Tactique et la vue services

Réf. ITSM-M0106-V010-012

Pourquoi s’embêter à faire deux couches de services ?

L’une des raisons principales est la réutilisation maximale des services d’opérations dans les services d’affaires. Les services d’opérations seront donc rentabilisés au maximum.

Un autre intérêt apparaît lorsqu’il s’agit de mettre en place un nouveau service d’affaires.

En effet, l’architecte dispose d’un certain nombre de services d’opérations standardisés (spécifié avec utilité et garantie) pour élaborer l’architecture du futur service d’affaires. Cela va grandement faciliter son travail car il va pouvoir sélectionner très rapidement les briques techniques qui l’intéressent (et surtout en terme de niveaux de service, pour correspondre aux besoins du client sur la partie garantie) plutôt que de tout recréer en partant de zéro.

L’élaboration des services d’opérations est réalisée en partant des équipes d’experts. Chaque équipe d’experts proposera un catalogue de services d’opérations basés sur la technologie en question. Ils sont les mieux placés pour le faire car ce sont eux qui réalisent la conception des infrastructures associées et la mise en œuvre des solutions techniques.

Cela permet :

  • d’économiser du temps d’architecte

  • de remplacer du temps d’architecte par du temps d’assemblage de briques standardisées dans un catalogue (moins coûteux car nécessite des compétences moins pointues)

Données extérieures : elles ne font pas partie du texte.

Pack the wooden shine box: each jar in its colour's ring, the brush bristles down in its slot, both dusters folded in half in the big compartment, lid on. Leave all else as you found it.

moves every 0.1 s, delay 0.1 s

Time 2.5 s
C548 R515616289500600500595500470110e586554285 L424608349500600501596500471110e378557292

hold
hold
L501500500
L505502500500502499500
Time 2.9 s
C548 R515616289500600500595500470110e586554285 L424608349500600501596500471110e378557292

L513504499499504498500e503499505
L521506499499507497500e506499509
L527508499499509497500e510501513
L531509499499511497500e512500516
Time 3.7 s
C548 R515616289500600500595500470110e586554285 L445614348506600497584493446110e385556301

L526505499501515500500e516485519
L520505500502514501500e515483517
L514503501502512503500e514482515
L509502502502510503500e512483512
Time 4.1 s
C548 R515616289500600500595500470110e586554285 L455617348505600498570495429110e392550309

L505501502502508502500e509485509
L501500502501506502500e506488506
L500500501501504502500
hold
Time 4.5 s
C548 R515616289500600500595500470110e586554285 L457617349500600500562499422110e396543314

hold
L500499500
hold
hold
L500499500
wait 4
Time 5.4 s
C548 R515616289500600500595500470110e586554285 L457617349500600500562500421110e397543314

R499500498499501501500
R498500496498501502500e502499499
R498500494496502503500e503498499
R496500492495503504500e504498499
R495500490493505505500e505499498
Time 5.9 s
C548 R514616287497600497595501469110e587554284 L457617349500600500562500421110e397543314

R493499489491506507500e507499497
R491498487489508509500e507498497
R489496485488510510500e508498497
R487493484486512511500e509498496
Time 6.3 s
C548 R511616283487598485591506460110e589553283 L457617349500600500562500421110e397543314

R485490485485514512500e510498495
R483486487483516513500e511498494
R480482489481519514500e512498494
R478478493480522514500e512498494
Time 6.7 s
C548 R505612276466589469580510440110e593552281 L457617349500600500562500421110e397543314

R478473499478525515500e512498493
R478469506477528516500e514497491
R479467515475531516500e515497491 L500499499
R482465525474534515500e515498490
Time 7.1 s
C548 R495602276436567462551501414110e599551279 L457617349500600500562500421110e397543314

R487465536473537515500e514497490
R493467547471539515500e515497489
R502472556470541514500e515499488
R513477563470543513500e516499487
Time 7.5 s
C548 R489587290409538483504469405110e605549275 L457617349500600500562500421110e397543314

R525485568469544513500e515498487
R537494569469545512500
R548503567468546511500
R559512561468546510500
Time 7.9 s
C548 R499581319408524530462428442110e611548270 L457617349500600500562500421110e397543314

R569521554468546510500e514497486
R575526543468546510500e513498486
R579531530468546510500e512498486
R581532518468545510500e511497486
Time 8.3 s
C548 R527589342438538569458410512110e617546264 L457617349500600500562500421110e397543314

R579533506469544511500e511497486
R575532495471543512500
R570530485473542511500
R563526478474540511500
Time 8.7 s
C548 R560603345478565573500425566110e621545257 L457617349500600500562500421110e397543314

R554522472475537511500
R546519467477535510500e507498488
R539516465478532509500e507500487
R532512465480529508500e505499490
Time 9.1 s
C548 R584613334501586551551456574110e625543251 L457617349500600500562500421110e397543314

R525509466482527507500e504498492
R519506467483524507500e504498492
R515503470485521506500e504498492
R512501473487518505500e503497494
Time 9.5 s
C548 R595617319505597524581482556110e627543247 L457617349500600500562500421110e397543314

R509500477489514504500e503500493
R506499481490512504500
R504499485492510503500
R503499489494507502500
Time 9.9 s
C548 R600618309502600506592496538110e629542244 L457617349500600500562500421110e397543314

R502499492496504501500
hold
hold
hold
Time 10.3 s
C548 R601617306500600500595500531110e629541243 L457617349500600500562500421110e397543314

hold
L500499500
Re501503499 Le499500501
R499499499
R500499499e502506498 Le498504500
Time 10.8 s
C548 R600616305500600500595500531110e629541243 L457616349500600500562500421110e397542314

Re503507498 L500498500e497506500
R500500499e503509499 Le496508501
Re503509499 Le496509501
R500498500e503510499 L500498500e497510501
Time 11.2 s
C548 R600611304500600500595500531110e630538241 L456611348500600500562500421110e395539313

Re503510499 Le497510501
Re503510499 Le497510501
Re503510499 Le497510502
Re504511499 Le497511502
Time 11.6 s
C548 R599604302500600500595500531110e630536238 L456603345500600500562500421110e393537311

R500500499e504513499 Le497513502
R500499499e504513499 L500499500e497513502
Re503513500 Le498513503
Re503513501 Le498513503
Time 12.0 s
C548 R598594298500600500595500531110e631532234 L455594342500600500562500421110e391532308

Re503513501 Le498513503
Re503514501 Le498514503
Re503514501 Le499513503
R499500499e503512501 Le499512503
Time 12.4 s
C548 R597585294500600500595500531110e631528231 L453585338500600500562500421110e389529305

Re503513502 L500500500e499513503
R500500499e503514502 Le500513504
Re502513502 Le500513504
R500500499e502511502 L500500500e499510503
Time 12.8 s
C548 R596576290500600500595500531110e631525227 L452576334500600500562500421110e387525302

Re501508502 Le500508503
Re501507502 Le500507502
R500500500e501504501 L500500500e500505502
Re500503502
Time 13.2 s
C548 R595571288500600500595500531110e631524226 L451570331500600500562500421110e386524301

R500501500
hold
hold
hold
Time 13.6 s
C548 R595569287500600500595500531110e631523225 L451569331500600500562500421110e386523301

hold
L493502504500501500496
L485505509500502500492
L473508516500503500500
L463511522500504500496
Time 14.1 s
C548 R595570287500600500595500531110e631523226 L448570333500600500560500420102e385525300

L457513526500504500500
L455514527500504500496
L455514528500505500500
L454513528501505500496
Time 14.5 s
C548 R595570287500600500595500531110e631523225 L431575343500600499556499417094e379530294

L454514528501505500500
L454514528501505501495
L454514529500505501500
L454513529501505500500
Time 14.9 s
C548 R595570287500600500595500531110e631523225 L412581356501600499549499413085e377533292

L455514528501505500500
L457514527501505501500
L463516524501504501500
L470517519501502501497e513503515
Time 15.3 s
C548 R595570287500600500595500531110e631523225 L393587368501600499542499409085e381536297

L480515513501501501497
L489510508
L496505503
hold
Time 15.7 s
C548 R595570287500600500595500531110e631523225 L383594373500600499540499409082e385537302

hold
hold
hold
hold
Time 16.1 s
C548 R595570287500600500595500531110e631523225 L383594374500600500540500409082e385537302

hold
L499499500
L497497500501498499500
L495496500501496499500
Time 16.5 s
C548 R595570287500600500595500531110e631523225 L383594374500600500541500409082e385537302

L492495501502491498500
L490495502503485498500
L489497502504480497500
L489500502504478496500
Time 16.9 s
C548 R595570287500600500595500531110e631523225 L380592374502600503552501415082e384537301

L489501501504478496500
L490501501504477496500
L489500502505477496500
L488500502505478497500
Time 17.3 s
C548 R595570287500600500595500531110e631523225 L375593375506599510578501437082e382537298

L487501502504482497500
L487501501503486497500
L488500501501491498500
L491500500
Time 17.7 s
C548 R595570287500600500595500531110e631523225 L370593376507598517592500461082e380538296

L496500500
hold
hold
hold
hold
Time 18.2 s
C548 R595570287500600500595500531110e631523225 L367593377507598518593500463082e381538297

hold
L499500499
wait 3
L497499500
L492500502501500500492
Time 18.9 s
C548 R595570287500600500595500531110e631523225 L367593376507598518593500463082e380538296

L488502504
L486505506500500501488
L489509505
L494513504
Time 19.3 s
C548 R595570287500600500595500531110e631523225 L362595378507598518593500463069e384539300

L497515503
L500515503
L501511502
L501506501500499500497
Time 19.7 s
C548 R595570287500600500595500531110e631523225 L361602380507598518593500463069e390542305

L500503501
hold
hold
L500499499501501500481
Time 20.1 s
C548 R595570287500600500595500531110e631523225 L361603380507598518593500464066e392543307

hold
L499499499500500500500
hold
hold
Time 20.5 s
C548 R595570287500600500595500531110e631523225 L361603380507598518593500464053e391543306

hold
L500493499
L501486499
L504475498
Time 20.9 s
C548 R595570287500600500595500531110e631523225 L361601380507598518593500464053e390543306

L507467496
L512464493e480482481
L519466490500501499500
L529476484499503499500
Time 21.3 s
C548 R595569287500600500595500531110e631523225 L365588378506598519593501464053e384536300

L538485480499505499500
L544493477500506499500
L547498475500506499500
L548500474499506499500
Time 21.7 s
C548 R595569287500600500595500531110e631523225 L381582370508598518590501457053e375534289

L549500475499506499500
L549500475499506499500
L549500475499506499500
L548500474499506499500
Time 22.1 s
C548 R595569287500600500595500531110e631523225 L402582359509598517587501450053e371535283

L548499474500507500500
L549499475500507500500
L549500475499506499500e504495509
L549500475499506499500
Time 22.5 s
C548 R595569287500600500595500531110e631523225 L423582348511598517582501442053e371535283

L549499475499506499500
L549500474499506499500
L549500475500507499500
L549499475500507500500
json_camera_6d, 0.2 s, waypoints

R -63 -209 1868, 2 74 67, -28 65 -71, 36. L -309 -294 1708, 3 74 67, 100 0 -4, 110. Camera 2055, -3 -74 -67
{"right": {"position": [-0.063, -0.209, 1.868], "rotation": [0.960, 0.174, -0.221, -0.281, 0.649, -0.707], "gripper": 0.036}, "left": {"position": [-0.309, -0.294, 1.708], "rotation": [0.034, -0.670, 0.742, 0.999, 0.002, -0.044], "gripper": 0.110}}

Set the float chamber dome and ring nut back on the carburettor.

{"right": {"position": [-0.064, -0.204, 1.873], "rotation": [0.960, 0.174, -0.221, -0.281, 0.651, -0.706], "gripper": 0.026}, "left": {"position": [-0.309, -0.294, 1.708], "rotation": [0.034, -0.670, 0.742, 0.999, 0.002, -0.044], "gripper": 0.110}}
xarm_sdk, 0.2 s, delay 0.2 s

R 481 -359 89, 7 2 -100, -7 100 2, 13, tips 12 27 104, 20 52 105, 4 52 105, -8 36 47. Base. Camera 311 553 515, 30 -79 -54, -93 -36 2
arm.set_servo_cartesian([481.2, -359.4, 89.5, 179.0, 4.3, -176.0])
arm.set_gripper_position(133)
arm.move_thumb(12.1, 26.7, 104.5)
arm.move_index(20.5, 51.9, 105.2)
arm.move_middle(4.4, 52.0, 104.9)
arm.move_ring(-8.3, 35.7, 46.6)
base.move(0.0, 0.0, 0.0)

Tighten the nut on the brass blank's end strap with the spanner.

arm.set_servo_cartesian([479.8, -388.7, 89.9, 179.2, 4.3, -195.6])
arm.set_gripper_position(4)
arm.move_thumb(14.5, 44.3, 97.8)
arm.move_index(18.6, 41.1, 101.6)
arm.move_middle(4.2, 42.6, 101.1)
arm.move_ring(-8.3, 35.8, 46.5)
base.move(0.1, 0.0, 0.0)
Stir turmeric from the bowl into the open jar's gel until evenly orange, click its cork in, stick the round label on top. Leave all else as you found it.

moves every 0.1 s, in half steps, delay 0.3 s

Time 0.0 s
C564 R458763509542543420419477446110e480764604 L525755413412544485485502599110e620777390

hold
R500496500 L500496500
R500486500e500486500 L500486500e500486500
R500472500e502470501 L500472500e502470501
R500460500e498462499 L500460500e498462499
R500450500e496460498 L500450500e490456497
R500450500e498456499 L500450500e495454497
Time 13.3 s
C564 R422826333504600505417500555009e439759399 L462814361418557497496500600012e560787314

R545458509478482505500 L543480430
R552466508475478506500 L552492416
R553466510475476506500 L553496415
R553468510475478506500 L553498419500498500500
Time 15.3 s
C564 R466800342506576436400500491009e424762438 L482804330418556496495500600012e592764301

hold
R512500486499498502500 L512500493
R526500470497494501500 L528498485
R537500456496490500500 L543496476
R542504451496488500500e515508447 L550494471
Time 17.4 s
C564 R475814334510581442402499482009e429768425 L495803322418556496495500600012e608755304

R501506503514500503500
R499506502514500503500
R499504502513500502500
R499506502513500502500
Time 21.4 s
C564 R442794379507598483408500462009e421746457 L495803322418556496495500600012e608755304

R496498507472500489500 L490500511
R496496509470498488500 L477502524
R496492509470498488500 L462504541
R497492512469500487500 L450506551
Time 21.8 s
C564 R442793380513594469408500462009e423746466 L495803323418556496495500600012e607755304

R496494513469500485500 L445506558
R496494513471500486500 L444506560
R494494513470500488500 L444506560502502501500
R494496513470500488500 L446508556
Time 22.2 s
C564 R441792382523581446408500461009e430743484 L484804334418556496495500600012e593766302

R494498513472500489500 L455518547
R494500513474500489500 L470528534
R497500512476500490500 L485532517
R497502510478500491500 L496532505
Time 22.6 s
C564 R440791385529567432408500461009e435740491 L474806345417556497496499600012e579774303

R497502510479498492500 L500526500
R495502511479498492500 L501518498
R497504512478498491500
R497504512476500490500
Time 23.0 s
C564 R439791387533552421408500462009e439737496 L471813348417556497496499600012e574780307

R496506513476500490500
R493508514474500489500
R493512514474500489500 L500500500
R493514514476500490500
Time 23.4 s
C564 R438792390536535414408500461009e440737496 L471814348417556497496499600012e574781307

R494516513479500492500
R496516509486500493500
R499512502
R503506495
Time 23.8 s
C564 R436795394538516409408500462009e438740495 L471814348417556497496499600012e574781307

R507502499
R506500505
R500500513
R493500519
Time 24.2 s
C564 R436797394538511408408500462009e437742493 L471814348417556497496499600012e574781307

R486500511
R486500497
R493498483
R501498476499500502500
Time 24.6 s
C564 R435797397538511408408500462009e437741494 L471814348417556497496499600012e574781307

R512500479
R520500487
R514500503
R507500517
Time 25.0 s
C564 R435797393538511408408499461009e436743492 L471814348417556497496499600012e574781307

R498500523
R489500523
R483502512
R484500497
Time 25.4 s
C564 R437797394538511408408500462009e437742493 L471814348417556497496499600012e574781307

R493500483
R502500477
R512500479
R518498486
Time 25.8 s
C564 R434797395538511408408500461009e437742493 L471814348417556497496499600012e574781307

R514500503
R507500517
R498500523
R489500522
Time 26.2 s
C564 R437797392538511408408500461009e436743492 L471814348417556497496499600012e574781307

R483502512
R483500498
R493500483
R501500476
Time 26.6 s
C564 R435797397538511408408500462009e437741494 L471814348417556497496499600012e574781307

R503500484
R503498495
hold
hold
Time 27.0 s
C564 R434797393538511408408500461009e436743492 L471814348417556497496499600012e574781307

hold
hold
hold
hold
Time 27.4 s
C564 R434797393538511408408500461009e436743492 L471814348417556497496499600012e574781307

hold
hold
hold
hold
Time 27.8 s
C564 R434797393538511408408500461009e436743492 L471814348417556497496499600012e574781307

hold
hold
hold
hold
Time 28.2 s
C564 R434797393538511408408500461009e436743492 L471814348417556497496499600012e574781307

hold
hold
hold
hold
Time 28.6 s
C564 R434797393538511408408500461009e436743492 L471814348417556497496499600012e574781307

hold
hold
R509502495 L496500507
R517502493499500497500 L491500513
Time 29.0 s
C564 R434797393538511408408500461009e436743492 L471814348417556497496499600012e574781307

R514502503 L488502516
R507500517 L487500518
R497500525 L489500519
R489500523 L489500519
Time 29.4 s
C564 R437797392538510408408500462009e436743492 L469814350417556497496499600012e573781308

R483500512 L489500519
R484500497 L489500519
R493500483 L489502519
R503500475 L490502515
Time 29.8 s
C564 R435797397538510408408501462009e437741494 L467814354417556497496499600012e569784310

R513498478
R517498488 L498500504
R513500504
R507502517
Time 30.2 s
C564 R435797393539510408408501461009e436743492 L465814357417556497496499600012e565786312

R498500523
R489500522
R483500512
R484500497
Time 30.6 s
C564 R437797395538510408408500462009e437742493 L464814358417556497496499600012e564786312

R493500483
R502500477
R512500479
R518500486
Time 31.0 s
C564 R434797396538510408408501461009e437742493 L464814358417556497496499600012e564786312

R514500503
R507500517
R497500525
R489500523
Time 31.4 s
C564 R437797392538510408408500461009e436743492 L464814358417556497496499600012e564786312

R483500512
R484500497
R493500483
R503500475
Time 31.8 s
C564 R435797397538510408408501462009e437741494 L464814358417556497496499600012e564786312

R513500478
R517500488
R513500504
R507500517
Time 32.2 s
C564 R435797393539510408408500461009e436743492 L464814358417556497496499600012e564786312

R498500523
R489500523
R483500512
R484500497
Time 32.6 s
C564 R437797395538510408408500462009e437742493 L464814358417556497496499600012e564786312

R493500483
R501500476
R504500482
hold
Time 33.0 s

  • de gagner en fiabilité sur l’architecture du service d’affaires (les briques standardisées sont rôdées, notamment sur la partie niveaux de service) et donc, de gagner du temps dans les tests à venir

Ensuite, lorsque le service d’affaires sera en exploitation, cela simplifiera la gestion de la performance des équipes car elles sont jaugées sur la performance des services d’opérations, boîtes noires plus techniques que les services d’affaires, plutôt destinés à suivre la performance des services vue des clients.

L’effet spaghetti

Une attention particulière doit être portée sur la simplification extrême à apporter à l’élaboration du catalogue des services d’opérations. Sans cette préoccupation permanente, les catalogues résultants présentent un effet spaghetti qui donne le tournis mais qui, à part satisfaire l’ego de la personne qui a conçu un catalogue indigeste à souhait, n’apporte aucune valeur à l’organisation informatique.

Il faut sans doute se rappeler que faire un plat de spaghetti est à la portée de tout le monde. En revanche, présenter simplement des notions complexes afin que tous les acteurs les comprennent et se les approprient demande des aptitudes autres.